In that meeting, the full board narrowly shot down the committee's proposal to say yes to the plan with a long list of conditions, including that the bed count be brought down from 1,437 to 875 and that there be increased training for correction officers.
On Wednesday, the committee said that instead decided to tack these conditions onto a no vote, essentially telling the city what would need to happen to gain their support in the future.
"We feel basically that these things should be taken into account as a whole to decide if and when a future plan will come," Land Use Chair Carlton Gordon said. "But, right now, we...see the current plans the city has given us are not sufficient."
The city's current proposal for Brooklyn would expand the Brooklyn Detention Complex from 815 beds to 1,437 beds. The new detention facility would create 1.2 million gross square feet, including the space for detainees, support space and community or retail space, according to city documents. It is part of Mayor Bill de Blasio's ultimate goal of bringing the incarcerated population down from 7,500 to, most recently, 4,000.

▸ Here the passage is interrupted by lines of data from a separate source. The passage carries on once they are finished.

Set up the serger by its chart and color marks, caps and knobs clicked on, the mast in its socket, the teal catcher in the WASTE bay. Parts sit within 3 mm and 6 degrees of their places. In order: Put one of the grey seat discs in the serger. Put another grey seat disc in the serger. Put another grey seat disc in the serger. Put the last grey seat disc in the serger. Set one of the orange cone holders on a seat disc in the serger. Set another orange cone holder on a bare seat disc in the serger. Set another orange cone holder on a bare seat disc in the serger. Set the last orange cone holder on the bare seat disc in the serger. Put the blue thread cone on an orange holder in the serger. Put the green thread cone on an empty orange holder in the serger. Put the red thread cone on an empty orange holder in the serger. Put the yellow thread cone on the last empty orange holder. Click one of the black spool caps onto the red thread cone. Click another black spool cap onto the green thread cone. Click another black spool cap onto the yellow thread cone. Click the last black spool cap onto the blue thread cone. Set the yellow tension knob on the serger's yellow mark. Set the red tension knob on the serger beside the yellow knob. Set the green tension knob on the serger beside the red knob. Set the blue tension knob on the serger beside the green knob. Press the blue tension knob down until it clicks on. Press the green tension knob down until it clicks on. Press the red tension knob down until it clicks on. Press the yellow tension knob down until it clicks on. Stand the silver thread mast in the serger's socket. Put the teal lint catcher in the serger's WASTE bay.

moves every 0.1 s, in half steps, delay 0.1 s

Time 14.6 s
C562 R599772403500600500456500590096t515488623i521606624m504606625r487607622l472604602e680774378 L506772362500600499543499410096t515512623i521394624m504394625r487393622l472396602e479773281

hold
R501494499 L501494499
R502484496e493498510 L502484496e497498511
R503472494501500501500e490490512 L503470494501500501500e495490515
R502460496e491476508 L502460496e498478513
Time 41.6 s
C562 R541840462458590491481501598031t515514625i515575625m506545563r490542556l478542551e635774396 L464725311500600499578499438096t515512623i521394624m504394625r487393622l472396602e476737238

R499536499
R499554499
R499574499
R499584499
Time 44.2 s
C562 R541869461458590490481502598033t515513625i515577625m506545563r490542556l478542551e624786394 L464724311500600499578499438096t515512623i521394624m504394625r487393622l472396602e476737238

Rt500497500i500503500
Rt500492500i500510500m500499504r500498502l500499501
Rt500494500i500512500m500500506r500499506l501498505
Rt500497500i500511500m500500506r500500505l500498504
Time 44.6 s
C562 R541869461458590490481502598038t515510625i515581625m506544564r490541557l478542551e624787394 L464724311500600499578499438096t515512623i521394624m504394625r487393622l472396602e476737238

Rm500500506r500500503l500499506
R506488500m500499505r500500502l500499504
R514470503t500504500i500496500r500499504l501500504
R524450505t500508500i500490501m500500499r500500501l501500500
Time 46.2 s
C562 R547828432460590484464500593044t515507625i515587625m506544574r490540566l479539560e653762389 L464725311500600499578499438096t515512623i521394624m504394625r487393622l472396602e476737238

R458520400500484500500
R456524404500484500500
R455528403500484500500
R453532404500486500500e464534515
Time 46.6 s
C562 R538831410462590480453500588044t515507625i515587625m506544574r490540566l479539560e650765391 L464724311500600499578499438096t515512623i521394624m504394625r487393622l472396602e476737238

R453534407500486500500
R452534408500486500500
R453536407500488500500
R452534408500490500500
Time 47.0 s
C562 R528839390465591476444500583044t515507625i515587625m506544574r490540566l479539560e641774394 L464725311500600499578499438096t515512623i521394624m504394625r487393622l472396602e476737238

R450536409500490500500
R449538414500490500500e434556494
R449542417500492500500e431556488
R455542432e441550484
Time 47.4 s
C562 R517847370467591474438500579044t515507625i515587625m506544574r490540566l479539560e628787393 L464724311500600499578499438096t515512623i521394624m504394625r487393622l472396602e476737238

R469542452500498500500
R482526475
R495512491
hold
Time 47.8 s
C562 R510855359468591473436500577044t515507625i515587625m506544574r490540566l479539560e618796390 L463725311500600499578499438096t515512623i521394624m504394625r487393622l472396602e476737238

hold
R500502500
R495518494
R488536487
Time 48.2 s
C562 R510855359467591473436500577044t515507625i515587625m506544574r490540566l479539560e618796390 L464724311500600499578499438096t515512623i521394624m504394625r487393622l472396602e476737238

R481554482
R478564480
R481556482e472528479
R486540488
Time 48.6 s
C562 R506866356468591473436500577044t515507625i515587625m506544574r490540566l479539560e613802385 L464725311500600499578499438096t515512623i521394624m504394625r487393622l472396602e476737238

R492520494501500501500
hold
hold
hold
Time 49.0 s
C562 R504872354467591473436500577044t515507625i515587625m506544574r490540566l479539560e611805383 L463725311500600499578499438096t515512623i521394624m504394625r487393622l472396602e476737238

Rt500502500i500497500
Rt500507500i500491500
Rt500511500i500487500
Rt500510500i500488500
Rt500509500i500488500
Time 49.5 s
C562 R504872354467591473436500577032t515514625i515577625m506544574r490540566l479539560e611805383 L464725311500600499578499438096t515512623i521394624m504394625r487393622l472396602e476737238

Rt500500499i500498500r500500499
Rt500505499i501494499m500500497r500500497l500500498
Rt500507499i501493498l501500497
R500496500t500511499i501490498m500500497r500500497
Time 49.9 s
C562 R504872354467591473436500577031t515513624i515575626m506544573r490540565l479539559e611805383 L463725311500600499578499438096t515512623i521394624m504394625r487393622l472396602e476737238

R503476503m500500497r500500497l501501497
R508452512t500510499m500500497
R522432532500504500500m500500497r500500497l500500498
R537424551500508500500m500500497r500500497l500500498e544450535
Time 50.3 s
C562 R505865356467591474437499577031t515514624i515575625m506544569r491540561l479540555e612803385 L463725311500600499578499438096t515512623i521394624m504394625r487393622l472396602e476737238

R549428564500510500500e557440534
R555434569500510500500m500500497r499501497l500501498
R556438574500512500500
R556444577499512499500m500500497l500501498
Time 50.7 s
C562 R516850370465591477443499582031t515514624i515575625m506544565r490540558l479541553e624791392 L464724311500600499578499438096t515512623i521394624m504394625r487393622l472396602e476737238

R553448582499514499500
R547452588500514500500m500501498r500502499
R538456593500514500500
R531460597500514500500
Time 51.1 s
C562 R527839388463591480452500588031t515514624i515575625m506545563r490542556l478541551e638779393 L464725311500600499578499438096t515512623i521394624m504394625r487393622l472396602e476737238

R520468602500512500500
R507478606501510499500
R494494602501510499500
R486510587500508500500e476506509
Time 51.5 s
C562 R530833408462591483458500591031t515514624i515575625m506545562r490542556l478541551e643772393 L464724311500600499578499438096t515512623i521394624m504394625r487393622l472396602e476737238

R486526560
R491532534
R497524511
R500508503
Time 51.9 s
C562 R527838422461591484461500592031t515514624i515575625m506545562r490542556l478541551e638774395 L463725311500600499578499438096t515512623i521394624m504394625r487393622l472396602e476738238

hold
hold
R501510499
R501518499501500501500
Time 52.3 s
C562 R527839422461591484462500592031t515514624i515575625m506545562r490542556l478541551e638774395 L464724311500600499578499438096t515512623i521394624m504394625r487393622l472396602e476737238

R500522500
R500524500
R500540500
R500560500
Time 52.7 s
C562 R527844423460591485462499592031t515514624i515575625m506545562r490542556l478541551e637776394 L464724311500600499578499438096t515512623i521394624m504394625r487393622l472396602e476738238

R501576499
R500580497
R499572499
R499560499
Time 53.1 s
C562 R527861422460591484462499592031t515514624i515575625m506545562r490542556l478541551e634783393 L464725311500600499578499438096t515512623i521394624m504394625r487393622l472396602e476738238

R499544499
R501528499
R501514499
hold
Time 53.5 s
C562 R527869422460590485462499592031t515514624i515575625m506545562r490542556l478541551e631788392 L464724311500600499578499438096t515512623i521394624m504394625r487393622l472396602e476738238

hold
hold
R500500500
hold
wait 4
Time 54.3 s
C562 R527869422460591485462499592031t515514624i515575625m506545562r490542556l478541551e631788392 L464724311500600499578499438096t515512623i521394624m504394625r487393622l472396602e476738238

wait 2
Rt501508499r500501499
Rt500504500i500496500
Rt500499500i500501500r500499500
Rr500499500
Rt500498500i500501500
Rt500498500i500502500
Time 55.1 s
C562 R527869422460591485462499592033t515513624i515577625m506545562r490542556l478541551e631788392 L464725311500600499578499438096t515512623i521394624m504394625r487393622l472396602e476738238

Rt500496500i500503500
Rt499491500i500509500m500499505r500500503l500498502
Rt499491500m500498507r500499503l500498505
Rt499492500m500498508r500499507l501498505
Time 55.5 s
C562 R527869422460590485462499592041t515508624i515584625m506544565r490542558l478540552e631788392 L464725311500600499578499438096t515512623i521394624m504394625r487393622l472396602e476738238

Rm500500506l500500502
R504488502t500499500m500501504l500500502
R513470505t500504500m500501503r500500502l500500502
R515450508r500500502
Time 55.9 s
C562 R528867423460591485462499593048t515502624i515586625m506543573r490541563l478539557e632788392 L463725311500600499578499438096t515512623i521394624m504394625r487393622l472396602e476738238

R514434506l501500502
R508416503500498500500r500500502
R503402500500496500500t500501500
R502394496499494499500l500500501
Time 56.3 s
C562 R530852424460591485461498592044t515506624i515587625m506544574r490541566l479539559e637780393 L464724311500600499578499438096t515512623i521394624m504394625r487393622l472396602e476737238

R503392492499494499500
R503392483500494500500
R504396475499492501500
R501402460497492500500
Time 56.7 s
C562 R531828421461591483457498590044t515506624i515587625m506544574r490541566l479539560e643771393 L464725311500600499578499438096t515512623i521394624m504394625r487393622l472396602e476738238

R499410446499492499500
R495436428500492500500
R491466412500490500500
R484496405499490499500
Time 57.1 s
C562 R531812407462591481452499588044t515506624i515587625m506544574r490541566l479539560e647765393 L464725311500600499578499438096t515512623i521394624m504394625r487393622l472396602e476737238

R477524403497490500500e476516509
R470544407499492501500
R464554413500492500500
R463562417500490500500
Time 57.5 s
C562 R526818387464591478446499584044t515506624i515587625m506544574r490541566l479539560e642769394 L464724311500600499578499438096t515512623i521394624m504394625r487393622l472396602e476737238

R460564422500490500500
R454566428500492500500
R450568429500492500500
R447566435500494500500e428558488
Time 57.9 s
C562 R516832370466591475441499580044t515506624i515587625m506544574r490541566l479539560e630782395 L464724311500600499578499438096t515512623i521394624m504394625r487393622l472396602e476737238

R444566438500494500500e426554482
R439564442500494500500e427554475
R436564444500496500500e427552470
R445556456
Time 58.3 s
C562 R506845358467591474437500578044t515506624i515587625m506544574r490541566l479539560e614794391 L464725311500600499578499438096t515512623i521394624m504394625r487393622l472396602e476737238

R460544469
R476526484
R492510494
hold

That plan, though, has sparked debate from those who contend that even this number is too high, especially considering recently-passed criminal justice reform. Activists also argue that even if Rikers Island is closed, its "toxic culture" would simply be replicated in the new, borough-based jails.
Community Board 2's three pages of conditions include calls for reducing the Atlantic Avenue jail size, expanding community courts and other youth programs and creating a better training program for corrections officers. It asks that the money left over from reducing the size of the Atlantic Avenue plan go towards affordable housing, education and public health programs.